Fred Schneider is best known as the lead singer of rock band The B-52s. He's known for his style of reciting poetry over music, called sprechgesang.
Fred Schneider was born on July 1, 1951 in Newark, New Jersey. Growing up in close proximity to New York City, he was brought up immersed in Broadway show tunes and the New York arts scene. "I used to go to Broadway stuff," he remembered. "The Museum Of Natural History. I'd go with my friends." However, by the time he hit his teenage years, Schneider began to develop more distinctive musical tastes. "I never really sang around the campfire," he said. "Growing up I liked Halloween songs and nutty Christmas songs. When I started collecting records, I was into Motown. I was the only kid at the dance that didn't care to slow dance but was happy for 'Dancing in the Street' or something equally wild. Everybody else wanted to neck, I wanted to do the jerk." Although he enjoyed singing and writing songs as a teenager, Schneider never imagined making a career out of music—or anything else, for that matter. "I never was a 'when I grow up I want to be' kind of kid," he explained.
Schneider attended the University of Georgia, where he intended to study forestry. He recalled that for one open-ended final project he decided on a whim to write a book of poetry. "I just sat down and wrote everything that was in my head and I got an A," he said. "The teacher wrote, 'I didn't really understand any of this but I can see that you're serious.'" Still, Schneider soon dropped out of college and worked a variety of jobs—as a janitor and a driver for meals-on-wheels, for example—to make ends meet.
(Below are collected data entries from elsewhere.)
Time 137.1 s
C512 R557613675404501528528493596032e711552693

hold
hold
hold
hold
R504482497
At this time, during the mid-1970s, the town of Athens, Georgia had very little in the way of the vibrant music scene it is known for today. "Athens was so boring," Schneider recalled. "At the time, it wasn't the music Mecca it is today. Now, you can see five bands a night. Back then, it was one band on the weekend, and it was usually a fraternity band." To fill this musical and cultural void, Schneider and four of his friends—Kate Pierson, Keith Strickland, Cindy Wilson and Ricky Wilson—decided to form a band. According to the band's website, the five friends declared themselves a band "on an October night in 1976 following drinks at an Athens Chinese restaurant." They named themselves the B-52's, a southern slang term for the wild bouffant hairdos sported by the band's two female members.
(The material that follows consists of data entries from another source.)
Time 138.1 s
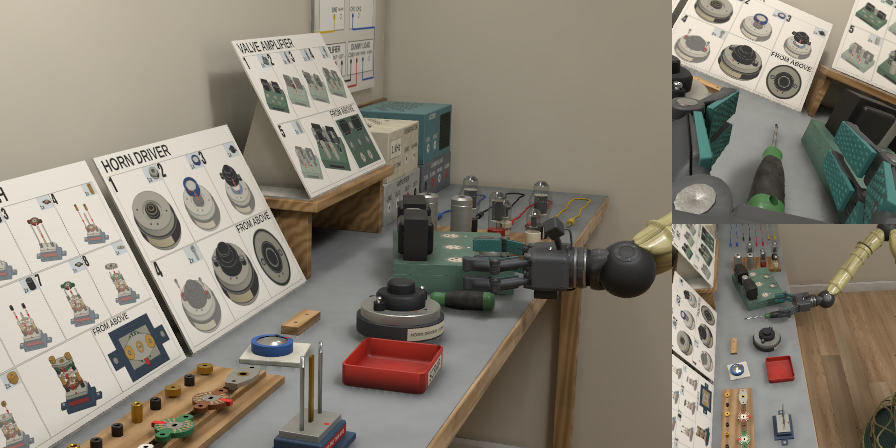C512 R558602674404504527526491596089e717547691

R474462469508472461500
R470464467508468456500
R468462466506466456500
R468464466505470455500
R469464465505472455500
Schneider later recalled the early evolution of the band: "Good friends of mine were having a Valentine's party, and I said, 'Oh, I'm in a band.' We didn't have a name or anything. I said 'Do you want us to play for it?' and they said 'Sure.' And I went and told the others, and they said 'We need a name.' Keith came up with B-52s. And we started playing around at people's parties ... and it took off from there." Throughout the late 1970s, the B-52's took regular weekend road trips to play such venues as Max's in Kansas City and CBGB in New York City. Rocking elaborate 1950s-style hairdos and outlandish outfits, The B-52's built up a strong following wherever they toured, thrilling fans with their upbeat punk sound and high-energy dancing.
In 1979, the band signed with Warner Bros. Records and released their self-titled debut album, which sold 500,000 copies behind the party rock hits "Rock Lobster" and "52 Girls." Their 1980 follow-up, Wild Planet, proved to be another commercial success and critical darling, powered by singles such as "Private Idaho," Give Me Back My Man" and "Strobe Light." Two further hit albums, Mesopotamia (1982) and Whammy! (1983), established The B-52's as one of the favorite bands of the early MTV era.
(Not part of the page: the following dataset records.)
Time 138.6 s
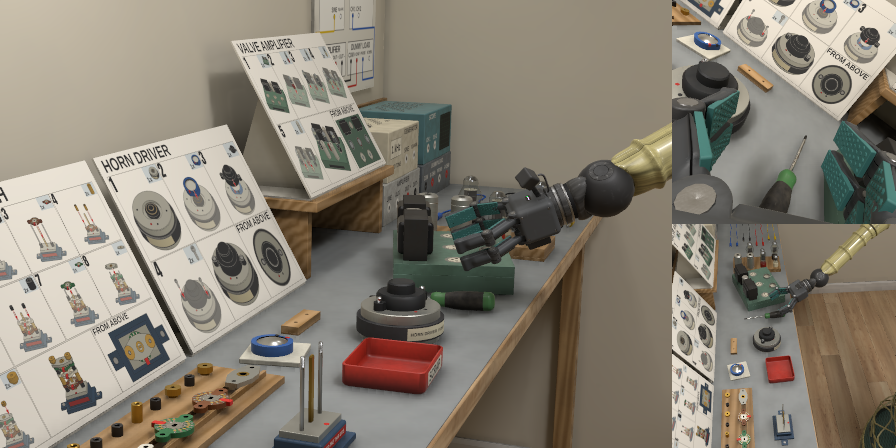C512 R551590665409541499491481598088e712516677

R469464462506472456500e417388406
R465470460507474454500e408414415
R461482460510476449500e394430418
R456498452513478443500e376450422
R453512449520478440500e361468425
In 1985, at the peak of their success, The B-52's suffered a tragic loss when guitarist Ricky Wilson died of AIDS. Persevering in the aftermath of Wilson's loss, The B-52's released the album they had recorded shortly before his death, Bouncing Off The Satellites, in 1986, scoring big hits with the songs "Summer of Love" and "Wig."
In addition to his long tenure with The B-52's, Schneider has enjoyed a successful solo career as both a musician and an actor. He has released two solo albums, Fred Schneider & The Shake Society (1984) and Just Fred (1996). In 2006, Schneider formed a synthetic pop band called The Superions, releasing both a self-titled EP and an album, Destination... Christmas!, in 2010. Schneider has also worked sporadically as an actor in films such as The Flintstones (1994) and The Rugrats Movie (1998).
After three decades as a rock star, Schneider remains busier than ever while recording and performing with both of his bands. As he willingly admits, part of his continued motivation to make music after all these years is financial. "I'm not wealthy. We only started making money after Cosmic Thing," Schneider said in a recent interview. "I live pretty modestly. I'm not broke, but I can't retire." However, with a slew of timeless rock hits on his resume, Schneider's reputation is secure, and he often confronts his status as living legend in interesting ways. "I've actually gone to hotels and there'll be a wedding band doing 'Love Shack,' he said. "And I look in, and the bride and the groom...everyone's dancing. It's sort of weird."